Johann Sebastian Bach being every organist’s bread and butter, you can imagine how Breitkopf & Härtel’s Complete Edition of Organ Works was greeted by organ scholars and practicians back in 1967. Yes, another complete collection. Would it be an incompletely complete version with scholarly apparatus? Or, much more worrisome, a completely incomplete version with adaptations of keyboard and string works? Pieces envisioned for practical music-making or for study?
What about a mixture of both concepts for the discerning organist in search of rewarding music for the hands, the feet and the mind? This was the concept selected by Breitkopf & Härtel and its Bach specialist Heinz Lohmann.

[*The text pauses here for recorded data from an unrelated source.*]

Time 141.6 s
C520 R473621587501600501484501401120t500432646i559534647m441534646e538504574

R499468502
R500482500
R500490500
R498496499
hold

Forty years later, it was time for the Bach Blogger to see what had become of these lofty goals.
There can hardly be a more ideal publisher for the music of J. S. Bach than Breitkopf & Härtel, which was already corresponding with the master back in the early 1700s. As I scratched the surface of the various definitive editions of the organ works, I kept running into a shimmering, shape-shifting, iridescent concept that seemed to promise instant musicological respectability: Urtext. Back to the origins? Yes and no...
More than 40 years after the “Lohmann,” it was time for a new edition of the organ works that would bear the designation “Urtext”. The volumes spread through churches and concert halls, filling students’ satchels and Bach seminars. My mission was akin to catching a butterfly; yet I remained determined to find out why the world needs new editions of Bach’s works about every 30/40 years.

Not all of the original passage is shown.